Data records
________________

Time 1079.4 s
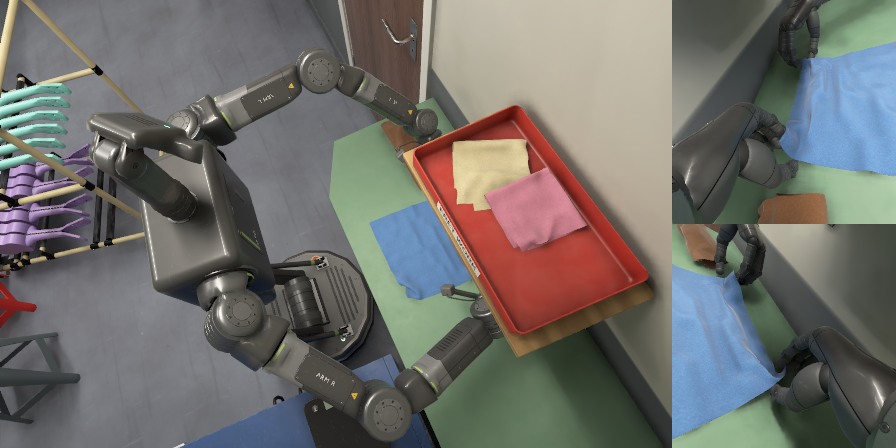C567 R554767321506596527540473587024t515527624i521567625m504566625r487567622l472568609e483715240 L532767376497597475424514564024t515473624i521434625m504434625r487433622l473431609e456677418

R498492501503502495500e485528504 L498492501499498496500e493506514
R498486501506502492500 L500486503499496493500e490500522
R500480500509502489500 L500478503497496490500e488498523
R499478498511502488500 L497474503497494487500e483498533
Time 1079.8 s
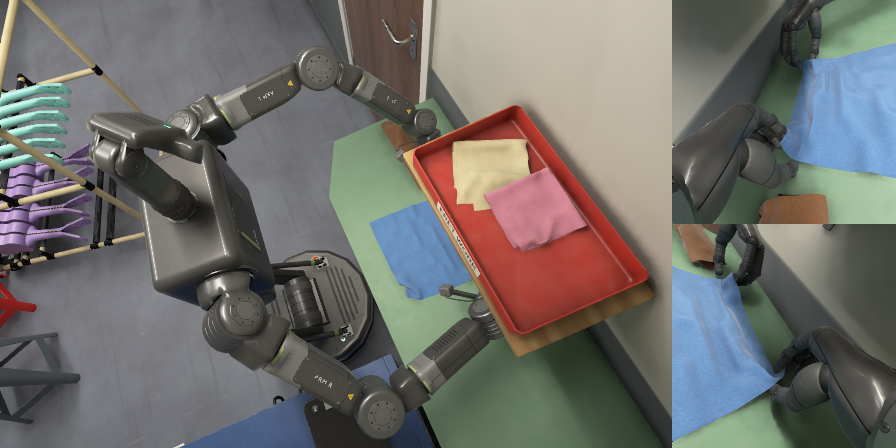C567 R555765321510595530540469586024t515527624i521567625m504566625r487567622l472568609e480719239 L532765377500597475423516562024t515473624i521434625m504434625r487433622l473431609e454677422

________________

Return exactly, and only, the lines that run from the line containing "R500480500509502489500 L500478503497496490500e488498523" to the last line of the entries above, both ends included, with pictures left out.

R500480500509502489500 L500478503497496490500e488498523
R499478498511502488500 L497474503497494487500e483498533
Time 1079.8 s
C567 R555765321510595530540469586024t515527624i521567625m504566625r487567622l472568609e480719239 L532765377500597475423516562024t515473624i521434625m504434625r487433622l473431609e454677422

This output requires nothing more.